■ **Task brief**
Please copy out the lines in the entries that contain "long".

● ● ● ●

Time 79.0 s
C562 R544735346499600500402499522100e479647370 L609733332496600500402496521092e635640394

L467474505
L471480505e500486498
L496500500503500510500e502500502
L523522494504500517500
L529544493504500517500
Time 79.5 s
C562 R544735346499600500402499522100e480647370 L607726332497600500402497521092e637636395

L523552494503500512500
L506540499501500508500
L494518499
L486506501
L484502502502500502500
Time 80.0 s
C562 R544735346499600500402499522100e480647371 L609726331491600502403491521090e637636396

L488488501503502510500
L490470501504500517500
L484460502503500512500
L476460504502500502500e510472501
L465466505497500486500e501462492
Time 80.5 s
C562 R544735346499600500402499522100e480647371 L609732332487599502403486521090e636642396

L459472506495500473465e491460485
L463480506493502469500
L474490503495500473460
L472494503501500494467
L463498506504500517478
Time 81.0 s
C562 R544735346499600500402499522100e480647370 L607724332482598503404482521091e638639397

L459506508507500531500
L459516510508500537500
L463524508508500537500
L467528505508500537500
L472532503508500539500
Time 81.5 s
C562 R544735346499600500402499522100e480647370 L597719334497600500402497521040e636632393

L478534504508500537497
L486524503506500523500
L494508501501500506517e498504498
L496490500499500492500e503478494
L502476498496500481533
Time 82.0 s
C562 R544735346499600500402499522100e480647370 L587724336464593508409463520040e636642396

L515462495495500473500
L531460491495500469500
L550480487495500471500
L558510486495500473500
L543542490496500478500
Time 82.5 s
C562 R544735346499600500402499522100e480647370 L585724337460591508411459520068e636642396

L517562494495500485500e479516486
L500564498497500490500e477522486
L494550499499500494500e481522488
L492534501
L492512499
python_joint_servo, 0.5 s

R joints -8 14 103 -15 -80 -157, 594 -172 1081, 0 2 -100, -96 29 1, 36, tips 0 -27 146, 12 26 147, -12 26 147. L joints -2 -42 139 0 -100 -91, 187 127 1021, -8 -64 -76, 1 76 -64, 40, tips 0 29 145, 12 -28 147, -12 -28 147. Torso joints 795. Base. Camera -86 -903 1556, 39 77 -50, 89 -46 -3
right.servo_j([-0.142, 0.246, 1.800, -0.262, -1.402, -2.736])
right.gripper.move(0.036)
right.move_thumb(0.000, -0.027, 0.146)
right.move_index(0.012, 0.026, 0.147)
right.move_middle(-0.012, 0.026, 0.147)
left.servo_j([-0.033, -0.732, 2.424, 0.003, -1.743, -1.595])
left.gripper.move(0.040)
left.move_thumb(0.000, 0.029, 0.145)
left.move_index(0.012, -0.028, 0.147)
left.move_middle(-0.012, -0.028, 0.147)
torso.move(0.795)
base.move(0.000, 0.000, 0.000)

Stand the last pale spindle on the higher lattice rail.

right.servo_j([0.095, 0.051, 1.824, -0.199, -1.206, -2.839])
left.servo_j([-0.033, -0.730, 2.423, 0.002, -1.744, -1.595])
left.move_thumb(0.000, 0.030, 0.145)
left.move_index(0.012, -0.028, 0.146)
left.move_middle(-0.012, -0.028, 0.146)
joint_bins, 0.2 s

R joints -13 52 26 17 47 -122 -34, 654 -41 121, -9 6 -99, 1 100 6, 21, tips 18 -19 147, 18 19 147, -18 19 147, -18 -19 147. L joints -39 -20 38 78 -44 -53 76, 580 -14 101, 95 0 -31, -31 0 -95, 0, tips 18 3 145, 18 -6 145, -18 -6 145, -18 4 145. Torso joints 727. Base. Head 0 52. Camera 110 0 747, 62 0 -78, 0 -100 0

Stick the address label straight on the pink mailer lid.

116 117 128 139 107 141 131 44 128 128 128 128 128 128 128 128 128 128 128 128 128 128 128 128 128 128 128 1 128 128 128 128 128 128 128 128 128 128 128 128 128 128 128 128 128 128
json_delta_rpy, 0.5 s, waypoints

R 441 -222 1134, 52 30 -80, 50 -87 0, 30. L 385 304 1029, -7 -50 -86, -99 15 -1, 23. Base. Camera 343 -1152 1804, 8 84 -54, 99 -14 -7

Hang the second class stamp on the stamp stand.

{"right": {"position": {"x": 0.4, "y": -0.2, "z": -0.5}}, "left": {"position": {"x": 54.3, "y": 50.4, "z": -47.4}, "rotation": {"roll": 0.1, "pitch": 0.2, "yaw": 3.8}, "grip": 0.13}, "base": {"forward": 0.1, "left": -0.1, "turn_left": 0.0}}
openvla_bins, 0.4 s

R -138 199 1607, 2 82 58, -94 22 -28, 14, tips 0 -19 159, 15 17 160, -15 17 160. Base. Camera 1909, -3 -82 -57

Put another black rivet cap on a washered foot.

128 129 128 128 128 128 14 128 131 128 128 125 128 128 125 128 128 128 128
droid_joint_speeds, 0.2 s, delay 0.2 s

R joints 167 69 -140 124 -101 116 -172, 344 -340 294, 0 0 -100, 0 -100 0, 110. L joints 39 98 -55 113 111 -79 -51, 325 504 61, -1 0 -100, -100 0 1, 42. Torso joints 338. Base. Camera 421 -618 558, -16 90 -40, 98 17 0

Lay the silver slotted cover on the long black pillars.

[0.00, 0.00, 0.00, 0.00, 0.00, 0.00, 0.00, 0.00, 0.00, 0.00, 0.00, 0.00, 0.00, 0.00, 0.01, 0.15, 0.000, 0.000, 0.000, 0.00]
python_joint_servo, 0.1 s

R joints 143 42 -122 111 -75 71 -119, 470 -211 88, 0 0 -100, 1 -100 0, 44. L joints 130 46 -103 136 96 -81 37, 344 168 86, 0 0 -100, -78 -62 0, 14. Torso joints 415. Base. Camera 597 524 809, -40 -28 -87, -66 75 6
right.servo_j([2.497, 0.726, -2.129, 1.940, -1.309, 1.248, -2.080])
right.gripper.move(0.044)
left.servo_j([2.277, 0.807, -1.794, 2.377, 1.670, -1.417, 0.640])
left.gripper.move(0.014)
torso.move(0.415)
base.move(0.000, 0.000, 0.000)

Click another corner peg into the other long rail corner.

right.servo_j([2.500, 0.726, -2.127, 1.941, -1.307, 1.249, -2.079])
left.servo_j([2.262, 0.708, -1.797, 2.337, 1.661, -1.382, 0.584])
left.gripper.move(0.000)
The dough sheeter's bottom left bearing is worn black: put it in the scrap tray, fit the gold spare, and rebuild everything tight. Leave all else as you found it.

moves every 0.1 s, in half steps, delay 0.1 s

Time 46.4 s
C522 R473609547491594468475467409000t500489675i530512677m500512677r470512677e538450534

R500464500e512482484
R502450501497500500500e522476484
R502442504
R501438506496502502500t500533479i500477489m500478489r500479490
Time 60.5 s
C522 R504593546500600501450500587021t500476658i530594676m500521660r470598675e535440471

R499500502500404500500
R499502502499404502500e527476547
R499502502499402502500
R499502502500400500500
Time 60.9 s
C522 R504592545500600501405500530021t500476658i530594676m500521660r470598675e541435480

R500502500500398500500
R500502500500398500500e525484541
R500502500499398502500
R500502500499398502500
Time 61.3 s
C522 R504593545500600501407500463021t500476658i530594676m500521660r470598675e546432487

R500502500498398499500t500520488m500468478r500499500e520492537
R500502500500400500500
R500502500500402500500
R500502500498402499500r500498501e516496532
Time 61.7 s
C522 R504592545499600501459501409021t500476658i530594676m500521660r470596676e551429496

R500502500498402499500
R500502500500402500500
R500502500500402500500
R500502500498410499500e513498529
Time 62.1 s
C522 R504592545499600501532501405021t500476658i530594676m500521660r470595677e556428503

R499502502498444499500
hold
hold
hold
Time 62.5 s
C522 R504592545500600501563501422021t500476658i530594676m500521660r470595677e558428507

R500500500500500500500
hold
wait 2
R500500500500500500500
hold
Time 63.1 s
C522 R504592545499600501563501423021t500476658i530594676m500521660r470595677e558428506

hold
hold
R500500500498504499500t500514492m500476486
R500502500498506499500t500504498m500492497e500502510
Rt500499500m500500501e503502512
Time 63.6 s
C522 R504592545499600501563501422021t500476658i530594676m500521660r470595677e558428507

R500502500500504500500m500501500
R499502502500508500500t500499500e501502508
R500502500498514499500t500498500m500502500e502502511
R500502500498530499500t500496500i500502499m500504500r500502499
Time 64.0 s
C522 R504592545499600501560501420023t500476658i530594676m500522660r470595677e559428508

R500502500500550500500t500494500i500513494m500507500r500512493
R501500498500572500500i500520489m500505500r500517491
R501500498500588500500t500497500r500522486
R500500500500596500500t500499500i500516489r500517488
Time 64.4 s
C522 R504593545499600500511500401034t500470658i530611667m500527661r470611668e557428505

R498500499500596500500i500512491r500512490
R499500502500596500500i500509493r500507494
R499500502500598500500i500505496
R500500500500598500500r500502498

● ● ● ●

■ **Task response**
Lay the silver slotted cover on the long black pillars.
Click another corner peg into the other long rail corner.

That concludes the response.